Tuesday May 5th, 2015

Journalists from two German television networks who were filming a documentary on the 2022 FIFA World Cup in Qatar were arrested and detained there late last month.

West German Broadcasting (WDR) and ARD, two of Germany's biggest public broadcasting networks, were working together to film a documentary on FIFA's controversial decision to hand the 2022 World Cup to Qatar. The documentary, "The Selling of Soccer — Sepp Blatter and the Power of FIFA," aired Monday night.

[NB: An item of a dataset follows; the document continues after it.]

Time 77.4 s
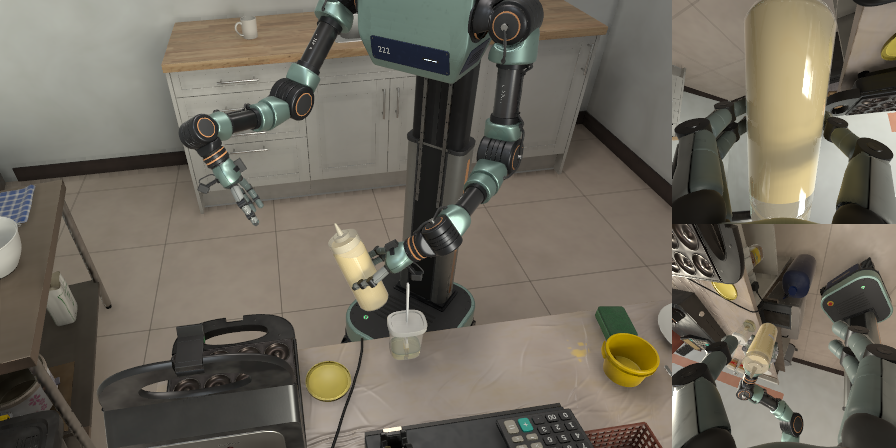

WDR issued a statement on the March 27 arrest on Monday. A portion of the release is below, translated from German and edited for clarity:

"During the filming of the documentary, a camera crew from West German Broadcasting was arrested in Qatar. The station had reported in recent years on many of the preparations for the 2022 FIFA World Cup and the living conditions of workers in the country. In vain, the team had for weeks been trying to get permission to shoot and asked senior government officials for interviews on the announced labor law reforms and the living conditions of migrant workers.

"The WDR team was arrested during a shoot with workers in the Qatari capital of Doha, then interrogated by the State Security, the demonstrated prosecutor and only released after 14 hours. The WDR employees were not allowed to leave Qatar for five days until the Qatari foreign minister allowed them to leave. Camera equipment, laptops and personal mobile phones were confiscated and—contrary to other commitments also to the German Embassy in Qatar—returned only with a four-week delay. All data have been deleted and pieces of equipment were damaged."

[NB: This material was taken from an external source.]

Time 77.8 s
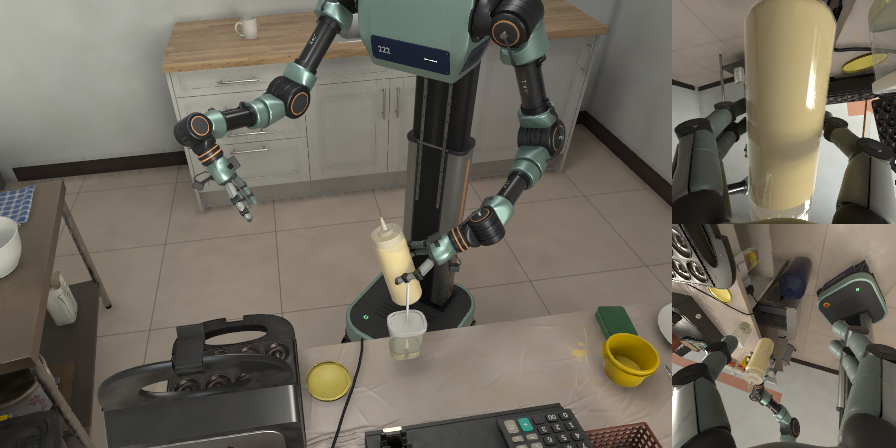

The crew left Qatar on April 2 after the German ambassador intervened, according to Reporters Without Borders. The seized equipment was returned on April 26.

Florian Bauer, a reporter for ARD and WRD, acknowledged the arrest and detainment on Monday.

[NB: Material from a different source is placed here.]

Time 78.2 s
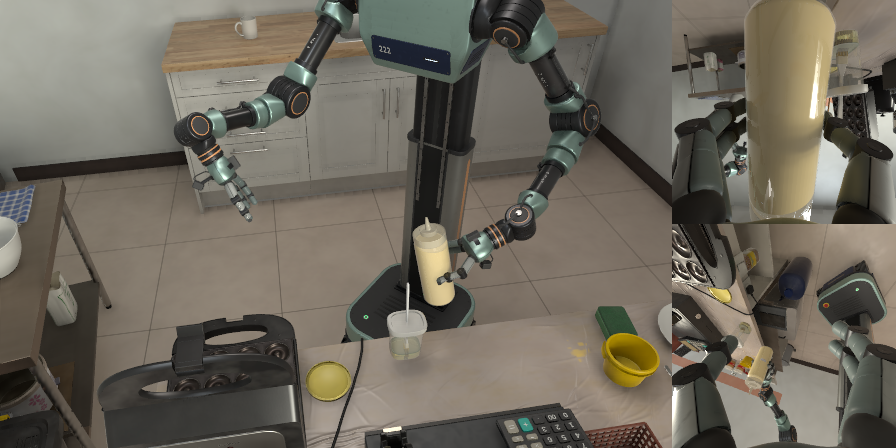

Working conditions in Qatar have been repeatedly been labeled "modern slavery," but Hassan Al-Thawadi, the head of Qatar's World Cup organizing committee, said Monday that no workers on the country's stadium projects for the tournament have died or sustained major injuries. Five stadiums are being built or renovated for the World Cup, reports The Guardian.

"We have had about 4.8m working hours. We've got about just over 2,500 workers and about five stadiums—we are at the early stages of construction," said Thawadi.

"The World Cup stadium projects that we are responsible for, there have been no fatalities and no major injuries as well."